I left with the idea of making plum crumble, something that had been running through my head for a few days. Indeed, I had seen these pretty dusty purple jewels appear on the stalls. I had spotted another type of plum, Italian plums, but I had taken local plums instead. I still had the regret to have brushed against the other kind and to have abandoned them in their square wooden bed.
So that morning, before heading to the Laurentians, I stuffed the ingredients I needed in a bag, and I stopped at the neighborhood grocery store to pick up fifteen of those oblong Italian babies.
Eager to taste these unusual plums, my little monster swallowed one on the way while we were traveling the roads with mountainous and green horizons. I, too, was tempted to savor one.
But I tried to save the other fruits for the best part.
We arrived shortly before noon. My hosts, Yolaine and Peter, were quick to treat us to sugar-free cranberry veggie cookies. They then took us to a lake two steps away from their chalet to enjoy the first part of the day. Along the way, we lost Peter, who had met a neighbor and stopped to exercise his excellent chattering skills.
The children bathed in the lake a bit, while we sat on a bench watching them, inhaling the fresh air and letting our hair dance in the wind. The late afternoon involved a little walk in the woods where we philosophized on sensible but challenging to apply ideal parenting theories while my son was practicing his photographer skills.
As a parent, you would be acting as a guide, as a resource person to help your child, this new traveler lost in earthly space, unravel his emotions, and know himself well inside to develop his full potential. Deep understanding and adapting life lessons to the child’s unique character traits would be the approach. But you should not forget your self-understanding and self-development—your daily challenges.
This little intellectual stroll was rewarded with olive focaccia, patiently waiting for us on the kitchen counter. But before we sat down to the table, I got busy to make my crumble, while Peter had gone to stock up on other food.

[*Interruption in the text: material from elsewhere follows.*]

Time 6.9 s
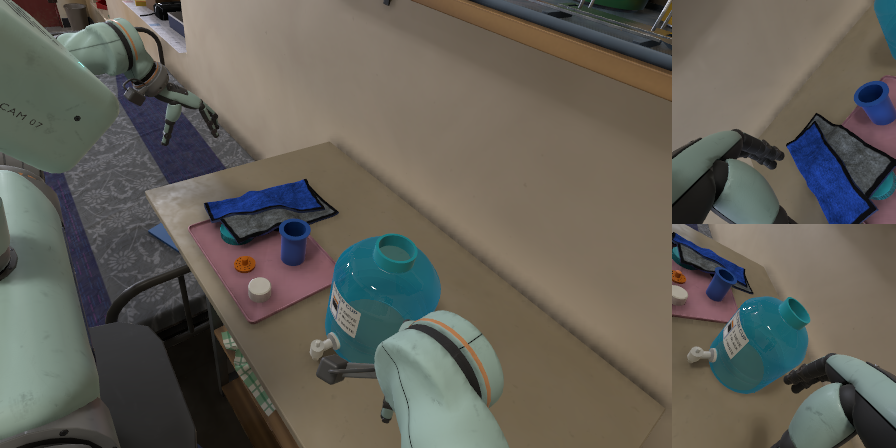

The plums’ bellies were ripped open, pitted, cut in half, and placed in a baking dish; they were stirred with a little flour and spices and covered with a thin white coating of flour, mixed with brown sugar, non-dairy butter, and spices.

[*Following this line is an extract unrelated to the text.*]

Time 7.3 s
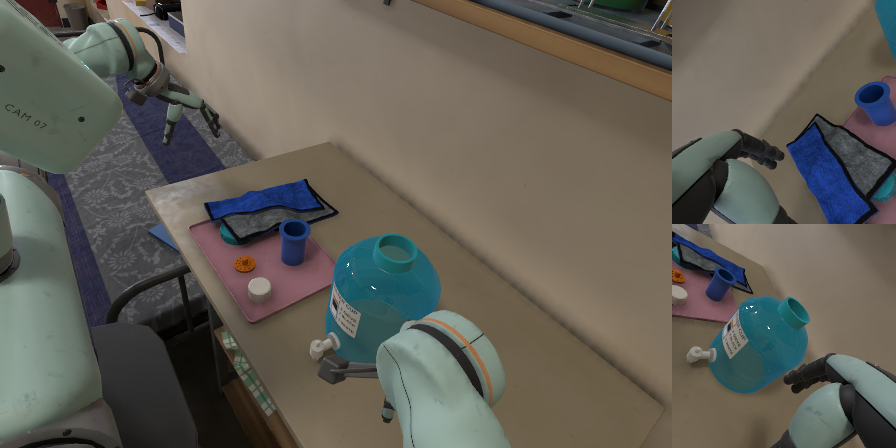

All that remained was to put everything in the oven except that…
Failing to have any aluminum foil, I covered my dish with stove rings, then slipped it into the oven until we finished our meal.
Once again, I was dealing with hard-to-please children. My hosts’ children had withdrawn from the table because, they told me, the crumble was not their cup of tea.

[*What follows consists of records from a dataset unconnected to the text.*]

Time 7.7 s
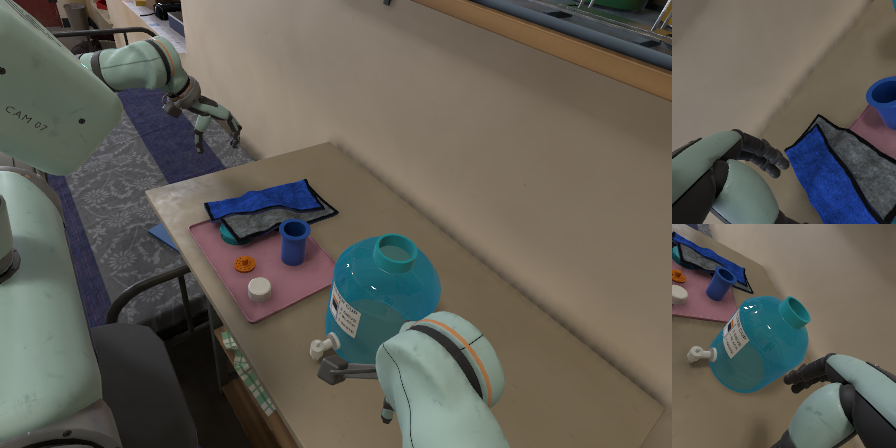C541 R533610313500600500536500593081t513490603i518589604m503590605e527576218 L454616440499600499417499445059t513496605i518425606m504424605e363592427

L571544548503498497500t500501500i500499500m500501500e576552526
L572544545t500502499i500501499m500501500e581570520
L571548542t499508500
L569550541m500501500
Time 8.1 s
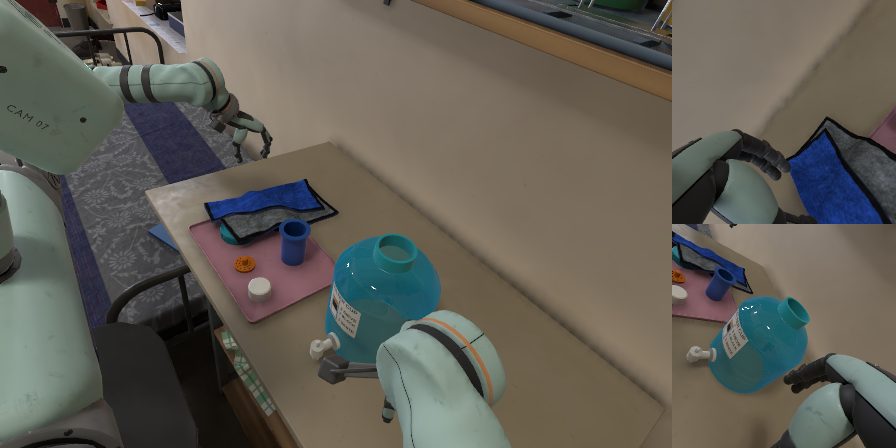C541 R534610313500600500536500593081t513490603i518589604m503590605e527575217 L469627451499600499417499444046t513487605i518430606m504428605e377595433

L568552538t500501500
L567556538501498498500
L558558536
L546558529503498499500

But luckily, I raised a gourmet.
He was waiting for this moment and was very happy to stuff himself with dessert. After almost 45 min, the crumble’s sweet scent perfumed the kitchen to such an extent that Peter’s hunger worsened. It was high time we put it into our mouths. I opened the oven, and the plum jam was bubbling in their juice and bursting from the heat. They were ready to be attacked by our forks.
The topping was pale brown and pleasantly lumpy, crisp in some parts, chewy in others, soft where it meets the jammy fruit below. The plum filling was so solidly tart that it reminded me of the taste of lemon.
I think that’s why my little monster served himself with two significant portions.
In fact, we all followed suit. During our tasting, Peter told me about an effective person’s organizational skills, which made me feel out of place. I could only wipe away this grievous awareness or reminder by dipping my spoon into a third portion.
But all good things come to an end.
Darkness had arrived, and the time had come for us to hit the road again. I got into my car, sad to see another day of the long weekend disappear, and drove through the night to Montreal.
We arrived a little before midnight. After the obligatory nightly personal care, we threw ourselves into our beds, drunk with happiness and aware that we still had Monday left—that extra day to be happily unemployed and celebrate our achievements from the last three days all lightly.